6. Roddy Piper vs. Adrian Adonis (w/Jimmy Hart) in a Hair vs. Hair match. The announcers reminded viewers that Piper was going to retire "win, lose, or draw." Piper walked to the ring instead of riding on one of the carts. After being a top heel at the first two WrestleMania events, Piper was over huge as a babyface and got the best reaction of anyone at this point in the show. Piper had a strap with him and used it as a weapon early on, then Adonis ended up with it and returned the favor.
Adonis and Hart took a bump over the top rope together, then Piper tossed Hart off the top rope and onto Adonis. Adrian went on the offensive and the crowd rallied behind Piper. Monsoon pointed out that Adonis was the former tag partner of Adonis. Ventura said he had a new tag team in "Braverman and Bloom."
Later, Adonis applied his sleeper on Piper and thought Roddy's arm dropped three times. However, Piper held it up the third time. Brutus Beefcake came out and woke up Piper as Adonis and Hart celebrated. Piper applied the sleeper on Adonis and got the win.
After the match, Beefcake picked up the garden sheers for the first time and handed them to Piper. Beefcake picked up the electric clippers and went to work on Adonis's head while Piper put his foot on Hart to keep him on the mat. Piper held up a mirror to show Adonis, who tried unsuccessfully to go after him. Piper left the ring with his head covered. A teenage fan entered the ring and Piper shook his hand, but security mobbed the fan and hauled him out...
Roddy Piper defeated Adrian Adonis in a Hair vs. Hair match in 6:14.
Powell's POV: Fun match. Adonis added a lot of weight since WrestleMania 2, yet he continued to take some great bumps for a guy his size.
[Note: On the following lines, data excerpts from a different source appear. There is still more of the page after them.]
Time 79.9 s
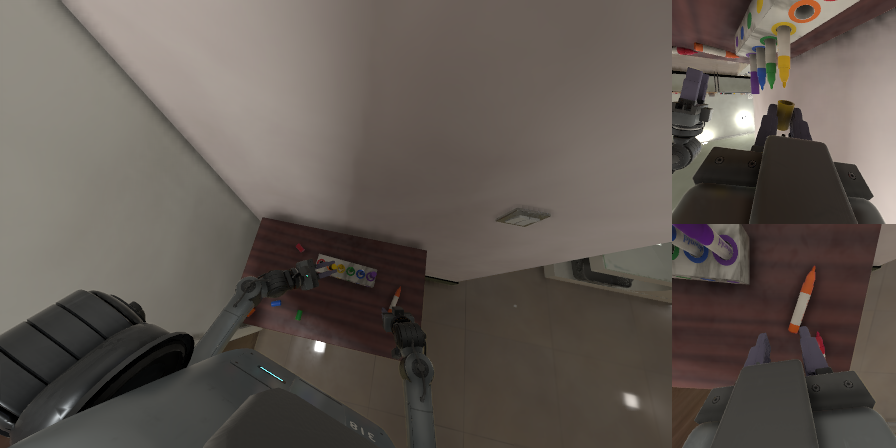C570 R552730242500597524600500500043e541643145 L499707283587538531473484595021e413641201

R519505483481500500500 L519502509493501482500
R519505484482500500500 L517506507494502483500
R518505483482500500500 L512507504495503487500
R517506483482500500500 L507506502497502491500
Ventura was referring to Michael Braverman and Barry Bloom, who served as his agents. The duo continues to represent pro wrestlers today. This was billed as Piper's retirement match because he was on his way out to become an actor. Beefcake had a hell of a time cutting Adonis's hair because it was wet. Adonis was actually barking at him, presumably because it felt unpleasant and should have been cut with scissors first. Yes, this was the birth of Brutus "The Barber" Beefcake.
Monsoon spoke briefly with Uecker and Hart... In the ring, Finkel introduced Jesse Ventura. Monsoon stated on commentary that Jesse insisted that he be introduced in front of the fans... A pre-taped Okerlund interview was shown with Hart, "The Hart Foundation" Bret Hart and Jim Neidhart, and Danny Davis...
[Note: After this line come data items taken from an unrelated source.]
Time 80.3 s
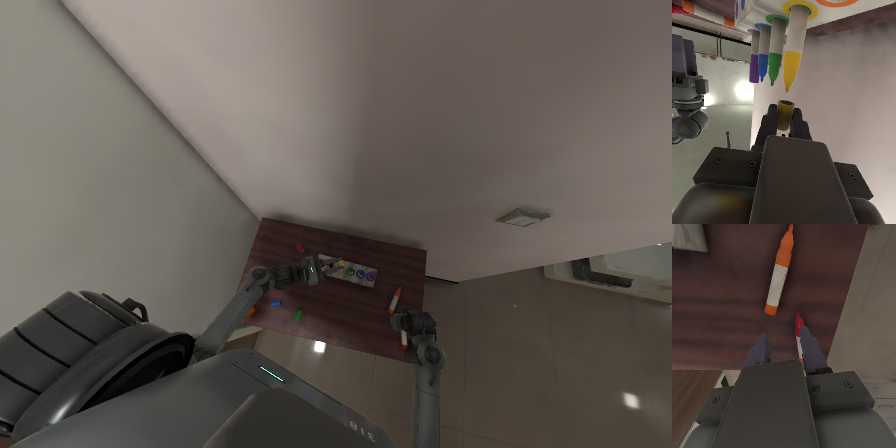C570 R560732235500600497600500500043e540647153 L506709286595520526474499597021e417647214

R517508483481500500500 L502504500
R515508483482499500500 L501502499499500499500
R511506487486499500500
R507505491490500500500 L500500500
Powell's POV: Danny Davis was a heel referee who cost the British Bulldogs the tag titles, and also cost Tito Santana the Intercontinental Title. No, it's not the same Danny Davis who owns Ohio Valley Wrestling. This Davis actually wrestled as Mr. X in addition to working as a referee.
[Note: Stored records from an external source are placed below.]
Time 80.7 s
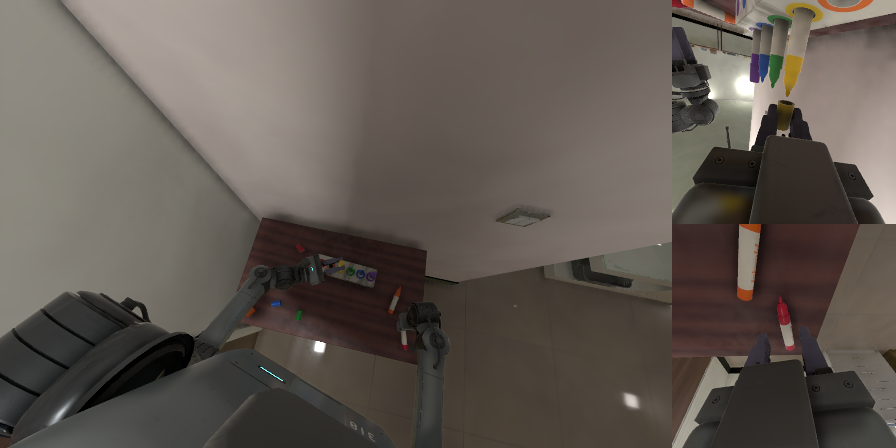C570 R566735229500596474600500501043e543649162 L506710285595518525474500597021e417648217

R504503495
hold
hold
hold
7. The British Bulldogs and Tito Santana vs. The Hart Foundation and Danny Davis (w/Jimmy Hart). The Bulldogs had their bulldog mascot Matilda chase the heels around the ring. Bob Uecker and Mary Hart sat in on commentary. Mary let the world know that she's not related to Jimmy, nor cheering for the Hart Foundation. The Bulldogs and The Harts handled most of the work.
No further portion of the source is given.